The simplest way to implement the requested functionality would be to add a new conditional to check whether the first element is a string and, if so, concatenate the list into a single string like case 2 and re-use the _range2cols function to convert to numeric values before returning the comparison:
if isinstance(usecols, list) and isinstance(usecols[0], compat.string_types):
return i in _range2cols(', '.join(usecols))
Additionally, there would probably need to be another check (if there isn't already?) to handle the behavior for an empty list. Should this be assumed to mean the same thing as None? It doesn't make sense to read a sheet and not return any data.
If we take this a little further, we could add support for mixed lists of integers and strings (if desired) by doing something like:
def _list2cols(area_list):
parsed_list = list()
for e in area_list:
if isinstance(e, int):
parsed_list.append(e)
elif isinstance(e, compat.string_types):
parsed_list.extend(_range2cols(e))
else:
pass # Assuming other types should not be considered
return parsed_list
if isinstance(usecols, list):
return i in _list2cols(usecols)
Interested in feedback on which direction should be taken.
What I think would be easiest here would be to only have _should_parse
handle the case when usecols
is an Excel column specification (e.g. 'A,B,D:E'
), and in all other cases pass through usecols
to TextParser
here.
https://github.com/pandas-dev/pandas/blob/1915ffc53ea60494f24d83844bbff00efa392c82/pandas/io/excel.py#L529
It already has logic to handle column names/locations, and will raise in the mixed case.

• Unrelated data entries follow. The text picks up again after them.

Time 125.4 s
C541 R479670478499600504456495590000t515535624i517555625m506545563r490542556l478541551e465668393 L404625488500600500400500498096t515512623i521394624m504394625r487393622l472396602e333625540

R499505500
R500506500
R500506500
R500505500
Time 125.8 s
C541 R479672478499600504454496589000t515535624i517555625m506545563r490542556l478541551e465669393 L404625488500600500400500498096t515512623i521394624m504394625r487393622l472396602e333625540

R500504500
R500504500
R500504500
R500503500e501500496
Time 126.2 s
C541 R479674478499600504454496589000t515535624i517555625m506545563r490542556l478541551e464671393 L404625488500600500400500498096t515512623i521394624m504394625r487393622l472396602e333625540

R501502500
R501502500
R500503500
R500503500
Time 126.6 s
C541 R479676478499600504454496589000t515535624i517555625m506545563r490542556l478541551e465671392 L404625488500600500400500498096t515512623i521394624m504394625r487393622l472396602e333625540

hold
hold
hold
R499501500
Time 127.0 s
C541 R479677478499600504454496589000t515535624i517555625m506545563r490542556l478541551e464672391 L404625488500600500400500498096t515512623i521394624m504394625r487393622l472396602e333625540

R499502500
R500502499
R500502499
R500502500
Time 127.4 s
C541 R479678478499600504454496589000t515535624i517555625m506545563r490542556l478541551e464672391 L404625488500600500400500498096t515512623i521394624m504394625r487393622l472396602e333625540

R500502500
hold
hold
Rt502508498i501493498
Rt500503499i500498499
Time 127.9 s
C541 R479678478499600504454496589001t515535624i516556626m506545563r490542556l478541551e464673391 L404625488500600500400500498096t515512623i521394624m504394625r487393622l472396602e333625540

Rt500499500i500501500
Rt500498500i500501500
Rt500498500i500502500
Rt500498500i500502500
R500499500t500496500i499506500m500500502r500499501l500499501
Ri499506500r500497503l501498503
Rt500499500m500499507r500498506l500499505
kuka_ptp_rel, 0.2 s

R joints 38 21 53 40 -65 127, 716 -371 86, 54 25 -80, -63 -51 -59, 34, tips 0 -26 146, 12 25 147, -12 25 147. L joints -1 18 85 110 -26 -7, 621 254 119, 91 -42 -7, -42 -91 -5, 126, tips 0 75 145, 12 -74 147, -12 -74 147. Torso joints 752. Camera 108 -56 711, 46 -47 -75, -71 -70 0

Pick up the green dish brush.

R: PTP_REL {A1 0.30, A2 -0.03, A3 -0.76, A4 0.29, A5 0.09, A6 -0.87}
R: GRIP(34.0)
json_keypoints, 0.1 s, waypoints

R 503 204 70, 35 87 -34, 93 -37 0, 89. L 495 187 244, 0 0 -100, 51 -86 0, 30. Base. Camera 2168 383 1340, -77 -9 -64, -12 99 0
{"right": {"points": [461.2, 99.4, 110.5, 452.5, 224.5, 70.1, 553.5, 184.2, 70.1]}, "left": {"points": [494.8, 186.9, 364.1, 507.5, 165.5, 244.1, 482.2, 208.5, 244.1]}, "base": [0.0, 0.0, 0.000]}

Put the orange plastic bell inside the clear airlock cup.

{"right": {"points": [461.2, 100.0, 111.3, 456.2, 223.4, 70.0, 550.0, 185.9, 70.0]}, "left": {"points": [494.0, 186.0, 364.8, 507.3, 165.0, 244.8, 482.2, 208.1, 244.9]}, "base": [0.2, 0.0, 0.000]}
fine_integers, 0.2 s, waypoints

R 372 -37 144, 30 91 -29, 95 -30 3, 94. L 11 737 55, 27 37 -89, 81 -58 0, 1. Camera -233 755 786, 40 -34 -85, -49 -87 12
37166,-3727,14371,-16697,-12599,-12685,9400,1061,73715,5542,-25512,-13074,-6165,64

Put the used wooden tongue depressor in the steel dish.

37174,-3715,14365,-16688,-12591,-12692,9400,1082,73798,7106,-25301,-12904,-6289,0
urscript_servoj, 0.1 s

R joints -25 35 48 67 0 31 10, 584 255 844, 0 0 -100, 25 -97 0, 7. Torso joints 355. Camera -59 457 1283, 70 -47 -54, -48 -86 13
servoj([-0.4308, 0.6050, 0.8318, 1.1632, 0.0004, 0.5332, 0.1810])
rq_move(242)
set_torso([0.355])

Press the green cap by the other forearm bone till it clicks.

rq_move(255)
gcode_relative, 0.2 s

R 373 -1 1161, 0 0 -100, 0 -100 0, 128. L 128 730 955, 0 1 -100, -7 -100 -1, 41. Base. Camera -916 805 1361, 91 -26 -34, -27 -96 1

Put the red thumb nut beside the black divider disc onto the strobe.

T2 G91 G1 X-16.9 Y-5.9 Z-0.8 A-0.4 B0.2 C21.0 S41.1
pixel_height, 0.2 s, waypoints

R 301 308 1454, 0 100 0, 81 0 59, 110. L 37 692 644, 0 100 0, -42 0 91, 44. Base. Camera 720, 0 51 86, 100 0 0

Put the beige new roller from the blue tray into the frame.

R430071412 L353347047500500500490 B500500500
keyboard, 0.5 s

from pandas.io.parsers import TextParser
TextParser([['a', 'b', 'c'],
[1, 2, 3]], usecols=['b']).read()
Out[81]:
b
0 2
Ok. So in that case, you would remove the preprocessing steps here.
https://github.com/pandas-dev/pandas/blob/1915ffc53ea60494f24d83844bbff00efa392c82/pandas/io/excel.py#L478
Then, you would call a function like the current _should_parse to convert the usecols value (which would only have to be done once vice the rows x columns amount of times that it is currently done) into something readable by TextParser and pass that new value where you referenced.
Is that the correct interpretation?
Yes, I'm thinking that will most straightforward, rather than
re-implementing what TextParser does. Feel free to put up a
work-in-progress pull request and ping me, it is often easier to answer
questions looking at the actual changes.
On Mon, Nov 20, 2017 at 12:53 PM, Jordan Hall notifications@github.com
wrote:
Ok. So in that case, you would remove the preprocessing steps here.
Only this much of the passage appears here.